Sensory
What an AbilityScore of 600–700 in Sensory means
An AbilityScore of 600–700 in Sensory is a developing, mid-range band — your child is managing many sensory experiences but may find some harder to organise and settle into. It maps your child's strengths and the areas where support helps, against their own baseline. It is a starting point and a direction, never a diagnosis or a ceiling — only a Pinnacle clinician can confirm what it means.
A score in this band is a starting point, not a verdict — it tells us how your child is meeting the sensory world right now, so we can support them with warmth and precision.
In short
An AbilityScore® of 600–700 in the Sensory domain sits in a developing, mid-range band — it suggests your child is managing many sensory experiences but may find some textures, sounds, movements or sensations harder to organise and settle into. It is a measure of where your child is today, against their own baseline — not a diagnosis or a ceiling. A Pinnacle clinician reads this number alongside how your child actually lives, plays and copes day to day.What this band tends to mean
The Sensory domain looks at how your child takes in and responds to the world — touch, sound, movement, sight, taste and the body's own internal signals. A 600–700 band often points to a child who is finding their way with sensory regulation, with some areas flowing easily and others needing a little more support. In everyday life this might look like:- Selective responses — comfortable with some textures or sounds, but unsettled or avoidant of others (clothing tags, loud rooms, messy play).

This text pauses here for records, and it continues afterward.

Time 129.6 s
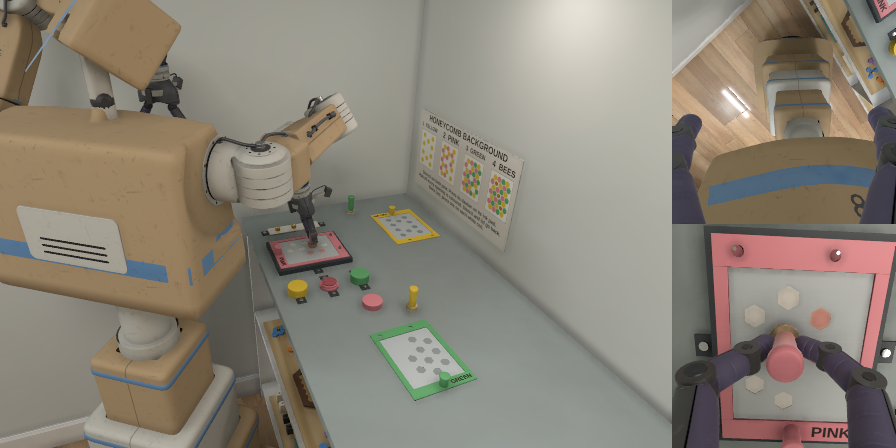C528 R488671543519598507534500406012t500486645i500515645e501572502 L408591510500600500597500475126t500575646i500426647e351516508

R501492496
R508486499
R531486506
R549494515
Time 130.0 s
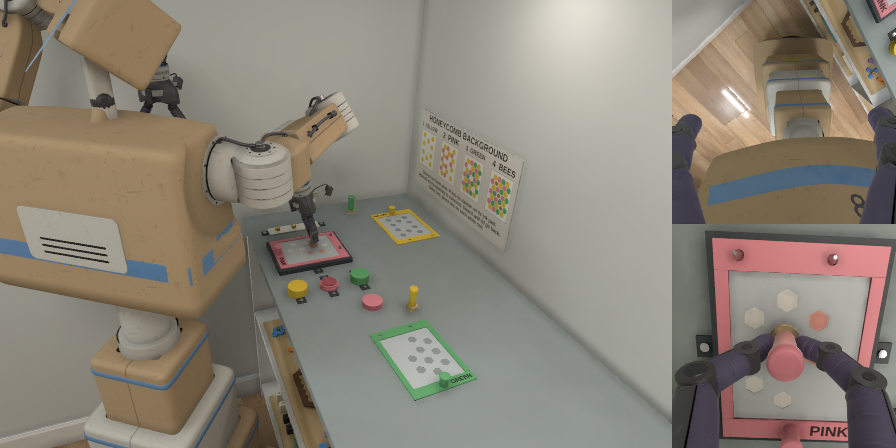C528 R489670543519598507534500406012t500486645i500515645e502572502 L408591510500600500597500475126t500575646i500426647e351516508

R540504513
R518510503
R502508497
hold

- Seeking or avoiding — craving movement, spinning or deep pressure, or pulling away from busy, stimulating environments.

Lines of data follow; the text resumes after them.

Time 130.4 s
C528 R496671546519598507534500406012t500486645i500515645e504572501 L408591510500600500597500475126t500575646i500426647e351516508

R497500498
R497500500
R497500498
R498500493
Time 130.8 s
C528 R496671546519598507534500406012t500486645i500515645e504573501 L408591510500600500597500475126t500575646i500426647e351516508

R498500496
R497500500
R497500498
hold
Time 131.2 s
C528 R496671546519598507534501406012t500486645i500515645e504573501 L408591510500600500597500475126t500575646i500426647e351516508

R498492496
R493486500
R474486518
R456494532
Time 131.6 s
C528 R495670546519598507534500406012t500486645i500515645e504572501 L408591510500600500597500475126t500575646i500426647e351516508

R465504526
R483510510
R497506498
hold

- Variable settling — managing well on calm days, but tipping into overwhelm when tired, hungry or in noisy places.
- Patchy progress — some sensory skills clearly maturing, others taking a gentler, longer path.
This is a band of opportunity — it shows clear strengths to build on and specific areas where the right support can make daily life calmer and more joyful for your child.

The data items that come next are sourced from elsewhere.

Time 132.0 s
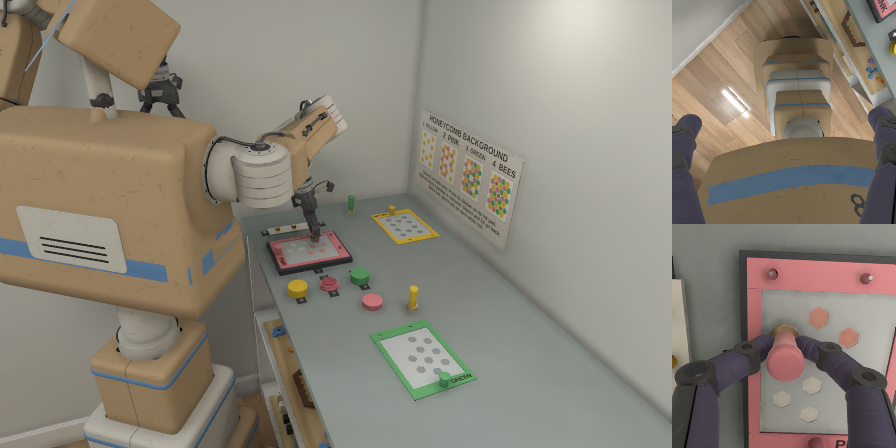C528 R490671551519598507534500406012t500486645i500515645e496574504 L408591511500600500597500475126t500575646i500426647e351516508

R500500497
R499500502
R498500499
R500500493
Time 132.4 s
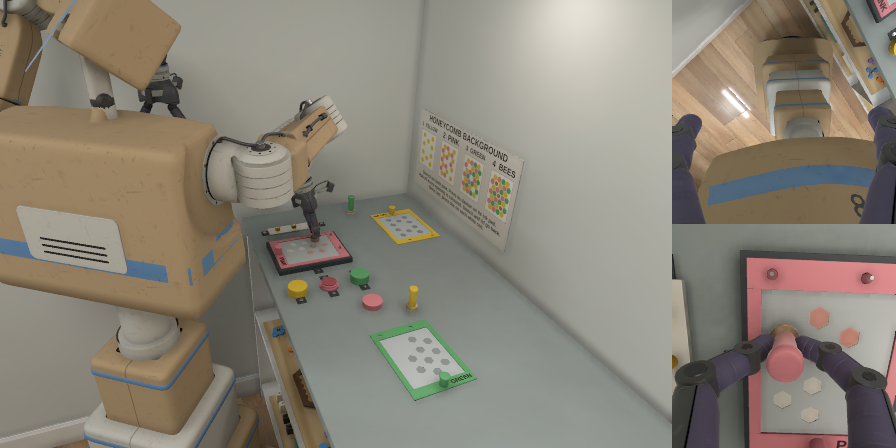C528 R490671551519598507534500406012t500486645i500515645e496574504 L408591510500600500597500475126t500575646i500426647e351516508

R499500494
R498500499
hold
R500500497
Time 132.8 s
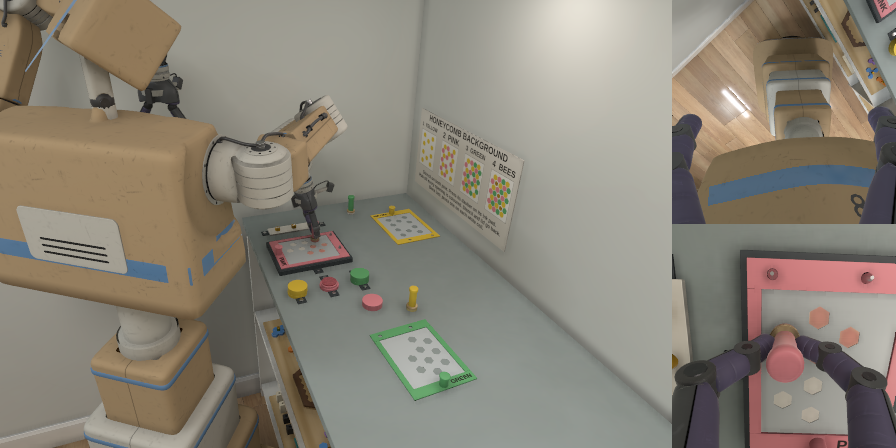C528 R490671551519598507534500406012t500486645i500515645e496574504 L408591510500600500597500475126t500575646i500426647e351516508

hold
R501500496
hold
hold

How to read the number wisely
A single score is one chapter, not the whole story. The same band can look different in two children, because a clinician weighs it against your child's age, their environment, and how their sensory needs affect eating, sleep, play and learning. The most useful thing this band gives you is direction — a clear sense of where to focus, and a baseline to measure happy progress against over time.The Pinnacle way
A clinical AbilityScore® and any diagnosis are formed only at a Pinnacle Blooms Network centre, under the care of a qualified clinician — never from an online figure or a band alone. Our AbilityScore® is a clinician-administered structured assessment that reads your child against their own baseline and turns careful observation into a warm, practical plan. Backed by 2.5 billion+ data points and 25 million+ therapy sessions across 70+ centres, our clinicians pair this with hands-on occupational therapy and family-led sensory strategies. Start at our [home page](/), explore the Sensory domain, and read what the AbilityScore is and how it's calculated.Trusted sources
WHO ICD-11 framework for childhood development; CDC and HealthyChildren (AAP) guidance on sensory and developmental milestones; ASHA and occupational-therapy consensus on sensory processing and regulation in young children.Next step — Turn this band into a plan. Book an AbilityScore assessment with a Pinnacle clinician for a calm, caring read of your child's sensory strengths and needs.
This is general information, not a diagnosis — a clinical AbilityScore® and any diagnosis are formed only at a Pinnacle Blooms Network centre under qualified clinician care.
What to watch
Notice which sensory experiences your child seeks or avoids — certain textures, loud rooms, movement, or messy play — and whether overwhelm tips in when they are tired, hungry or in busy places. A professional look helps if sensory responses are affecting eating, sleep, play or settling day to day.
Try this at home
Build small calming routines: offer deep-pressure hugs, a quiet corner, or warning before noisy events. Predictable, gentle sensory anchors repeated daily help your child feel organised and safe.
Trusted sources
Developed by SETU Consortium · Pinnacle Blooms Network · Last reviewed 2026-06-10 · reviewed every 365 days
This is general information, not a diagnosis. A clinical AbilityScore® and any diagnosis are formed only at a Pinnacle Blooms Network centre, under qualified clinician care.
Frequently asked
Is a Sensory AbilityScore of 600–700 a diagnosis?
No. It is a clinician-read band showing where your child's sensory development sits against their own baseline today — it is a starting point and a direction, never a diagnosis. Any diagnosis is formed only at a Pinnacle Blooms Network centre under qualified clinician care.
Can this band improve over time?
Yes. The score is a measure of where your child is now, not a ceiling. With the right support — such as occupational therapy and everyday sensory strategies — children often grow more comfortable and regulated, and re-assessment lets us track that happy progress.
What should I do with this number?
Use it as direction, not worry. Bring it to a Pinnacle clinician who will read it alongside how your child eats, sleeps, plays and copes, and turn it into a warm, practical plan tailored to your child's strengths and needs.